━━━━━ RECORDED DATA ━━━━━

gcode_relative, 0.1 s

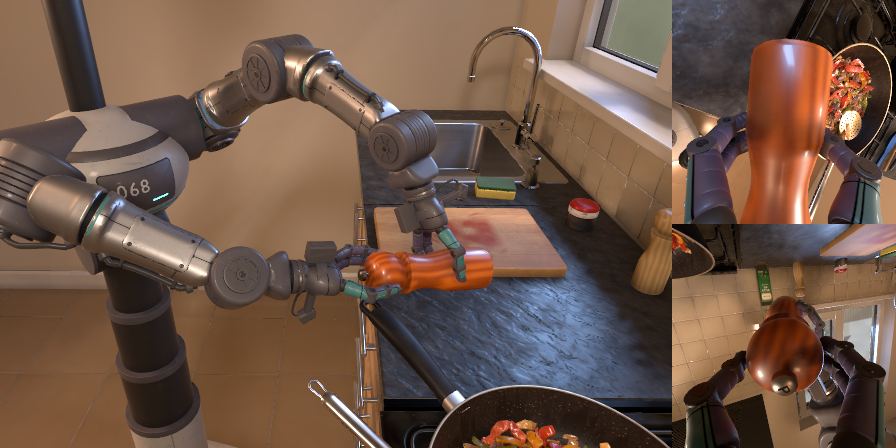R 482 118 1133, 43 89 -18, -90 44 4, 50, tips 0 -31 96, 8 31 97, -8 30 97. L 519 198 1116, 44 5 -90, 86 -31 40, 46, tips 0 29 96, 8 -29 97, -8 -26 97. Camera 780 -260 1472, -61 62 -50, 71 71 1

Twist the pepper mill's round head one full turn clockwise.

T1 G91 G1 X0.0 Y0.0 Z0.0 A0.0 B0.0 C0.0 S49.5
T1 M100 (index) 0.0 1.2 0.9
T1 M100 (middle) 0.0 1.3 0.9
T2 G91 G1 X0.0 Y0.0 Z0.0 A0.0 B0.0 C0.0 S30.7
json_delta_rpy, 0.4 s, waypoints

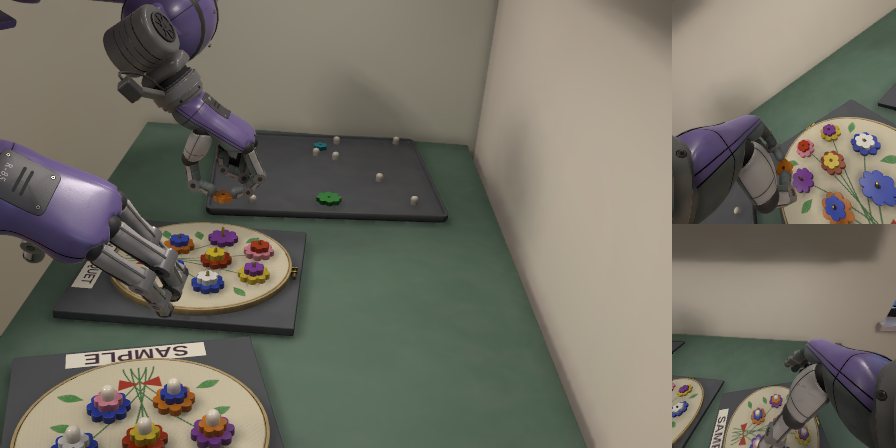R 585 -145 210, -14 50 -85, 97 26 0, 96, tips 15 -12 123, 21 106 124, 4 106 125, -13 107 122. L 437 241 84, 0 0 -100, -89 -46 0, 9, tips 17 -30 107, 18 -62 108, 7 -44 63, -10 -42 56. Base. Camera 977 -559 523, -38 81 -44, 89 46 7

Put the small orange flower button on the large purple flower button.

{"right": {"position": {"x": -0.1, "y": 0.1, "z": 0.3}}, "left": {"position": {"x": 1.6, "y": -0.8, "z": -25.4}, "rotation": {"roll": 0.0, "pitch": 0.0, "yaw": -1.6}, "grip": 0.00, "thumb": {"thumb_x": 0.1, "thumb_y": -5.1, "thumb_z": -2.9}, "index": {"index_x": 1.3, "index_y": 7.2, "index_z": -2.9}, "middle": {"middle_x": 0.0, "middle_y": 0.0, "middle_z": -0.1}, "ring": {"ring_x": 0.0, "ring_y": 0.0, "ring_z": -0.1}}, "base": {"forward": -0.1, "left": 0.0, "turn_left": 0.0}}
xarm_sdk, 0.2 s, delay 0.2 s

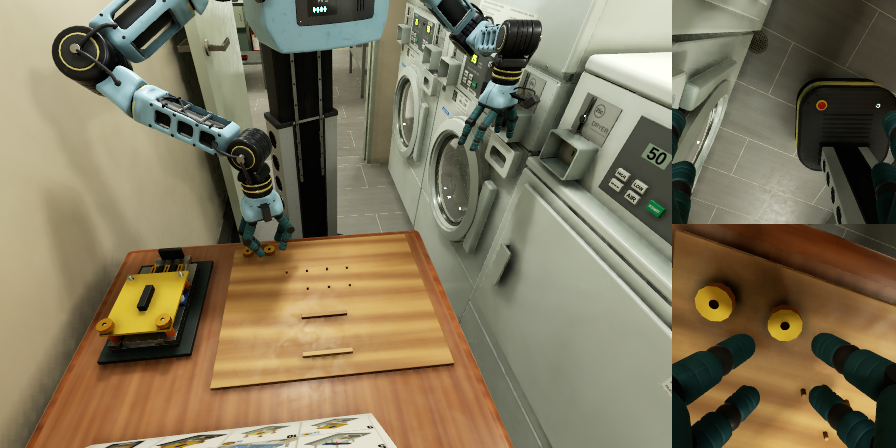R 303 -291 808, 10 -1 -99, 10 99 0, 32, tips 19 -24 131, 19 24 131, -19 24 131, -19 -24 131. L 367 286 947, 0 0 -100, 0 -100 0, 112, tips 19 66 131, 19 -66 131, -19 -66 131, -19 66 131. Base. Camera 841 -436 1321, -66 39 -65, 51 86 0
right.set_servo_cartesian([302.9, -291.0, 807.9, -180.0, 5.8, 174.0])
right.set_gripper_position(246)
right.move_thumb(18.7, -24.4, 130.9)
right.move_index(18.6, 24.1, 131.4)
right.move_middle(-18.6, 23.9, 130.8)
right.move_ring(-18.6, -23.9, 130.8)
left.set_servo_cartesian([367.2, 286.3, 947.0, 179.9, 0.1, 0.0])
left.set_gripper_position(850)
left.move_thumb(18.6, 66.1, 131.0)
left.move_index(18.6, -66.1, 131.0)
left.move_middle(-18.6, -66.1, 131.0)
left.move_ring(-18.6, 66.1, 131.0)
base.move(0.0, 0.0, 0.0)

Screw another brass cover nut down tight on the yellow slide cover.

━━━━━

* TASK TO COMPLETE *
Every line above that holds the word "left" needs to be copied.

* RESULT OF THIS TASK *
{"right": {"position": {"x": -0.1, "y": 0.1, "z": 0.3}}, "left": {"position": {"x": 1.6, "y": -0.8, "z": -25.4}, "rotation": {"roll": 0.0, "pitch": 0.0, "yaw": -1.6}, "grip": 0.00, "thumb": {"thumb_x": 0.1, "thumb_y": -5.1, "thumb_z": -2.9}, "index": {"index_x": 1.3, "index_y": 7.2, "index_z": -2.9}, "middle": {"middle_x": 0.0, "middle_y": 0.0, "middle_z": -0.1}, "ring": {"ring_x": 0.0, "ring_y": 0.0, "ring_z": -0.1}}, "base": {"forward": -0.1, "left": 0.0, "turn_left": 0.0}}
left.set_servo_cartesian([367.2, 286.3, 947.0, 179.9, 0.1, 0.0])
left.set_gripper_position(850)
left.move_thumb(18.6, 66.1, 131.0)
left.move_index(18.6, -66.1, 131.0)
left.move_middle(-18.6, -66.1, 131.0)
left.move_ring(-18.6, 66.1, 131.0)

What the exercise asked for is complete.